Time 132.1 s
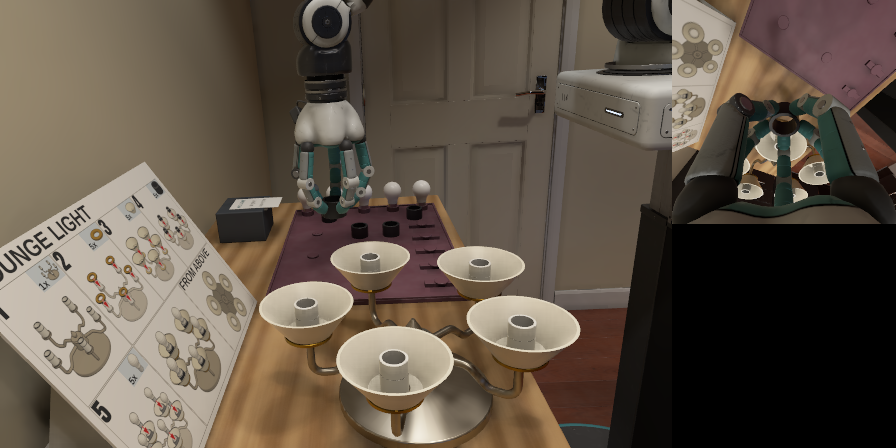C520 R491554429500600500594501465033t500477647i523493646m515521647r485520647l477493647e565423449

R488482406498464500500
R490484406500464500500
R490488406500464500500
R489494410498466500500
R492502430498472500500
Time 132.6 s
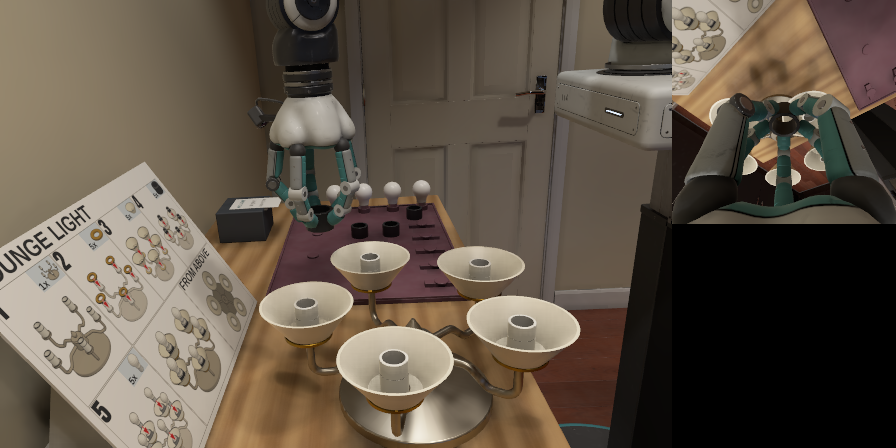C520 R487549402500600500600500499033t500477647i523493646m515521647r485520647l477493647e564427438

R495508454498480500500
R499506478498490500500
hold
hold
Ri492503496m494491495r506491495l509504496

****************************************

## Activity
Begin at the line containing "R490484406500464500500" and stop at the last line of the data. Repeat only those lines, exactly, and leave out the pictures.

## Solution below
R490484406500464500500
R490488406500464500500
R489494410498466500500
R492502430498472500500
Time 132.6 s
C520 R487549402500600500600500499033t500477647i523493646m515521647r485520647l477493647e564427438

R495508454498480500500
R499506478498490500500
hold
hold
Ri492503496m494491495r506491495l509504496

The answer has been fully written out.